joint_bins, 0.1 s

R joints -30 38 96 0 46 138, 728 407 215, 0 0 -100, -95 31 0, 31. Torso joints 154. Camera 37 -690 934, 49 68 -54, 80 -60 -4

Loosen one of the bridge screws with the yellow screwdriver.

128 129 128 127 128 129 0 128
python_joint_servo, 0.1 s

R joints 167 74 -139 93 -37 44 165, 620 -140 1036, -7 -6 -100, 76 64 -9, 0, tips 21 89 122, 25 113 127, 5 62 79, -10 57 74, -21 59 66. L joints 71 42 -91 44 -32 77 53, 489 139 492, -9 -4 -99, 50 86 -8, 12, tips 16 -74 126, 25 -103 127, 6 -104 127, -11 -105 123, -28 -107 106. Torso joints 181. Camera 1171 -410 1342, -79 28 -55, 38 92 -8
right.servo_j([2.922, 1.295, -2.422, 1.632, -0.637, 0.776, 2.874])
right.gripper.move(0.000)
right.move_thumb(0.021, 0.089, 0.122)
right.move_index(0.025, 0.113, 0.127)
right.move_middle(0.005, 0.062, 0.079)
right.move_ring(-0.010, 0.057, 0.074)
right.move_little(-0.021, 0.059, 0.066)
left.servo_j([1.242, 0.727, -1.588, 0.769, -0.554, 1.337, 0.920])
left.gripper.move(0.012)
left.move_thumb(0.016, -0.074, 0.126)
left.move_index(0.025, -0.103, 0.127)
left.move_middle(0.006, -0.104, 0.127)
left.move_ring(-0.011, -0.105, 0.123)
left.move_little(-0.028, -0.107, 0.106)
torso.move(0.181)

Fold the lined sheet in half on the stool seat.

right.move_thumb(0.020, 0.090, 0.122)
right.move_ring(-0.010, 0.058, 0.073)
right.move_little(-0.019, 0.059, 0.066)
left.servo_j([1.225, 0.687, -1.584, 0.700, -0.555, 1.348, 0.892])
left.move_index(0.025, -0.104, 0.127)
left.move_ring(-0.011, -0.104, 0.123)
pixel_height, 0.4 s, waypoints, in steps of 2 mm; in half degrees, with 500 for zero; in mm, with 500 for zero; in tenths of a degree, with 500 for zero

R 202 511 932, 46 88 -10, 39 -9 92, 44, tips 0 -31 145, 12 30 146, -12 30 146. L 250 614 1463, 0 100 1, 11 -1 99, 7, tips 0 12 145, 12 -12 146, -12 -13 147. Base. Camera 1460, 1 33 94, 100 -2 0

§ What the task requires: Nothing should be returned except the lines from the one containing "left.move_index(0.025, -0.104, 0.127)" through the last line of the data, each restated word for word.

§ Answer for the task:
left.move_index(0.025, -0.104, 0.127)
left.move_ring(-0.011, -0.104, 0.123)
pixel_height, 0.4 s, waypoints, in steps of 2 mm; in half degrees, with 500 for zero; in mm, with 500 for zero; in tenths of a degree, with 500 for zero

R 202 511 932, 46 88 -10, 39 -9 92, 44, tips 0 -31 145, 12 30 146, -12 30 146. L 250 614 1463, 0 100 1, 11 -1 99, 7, tips 0 12 145, 12 -12 146, -12 -13 147. Base. Camera 1460, 1 33 94, 100 -2 0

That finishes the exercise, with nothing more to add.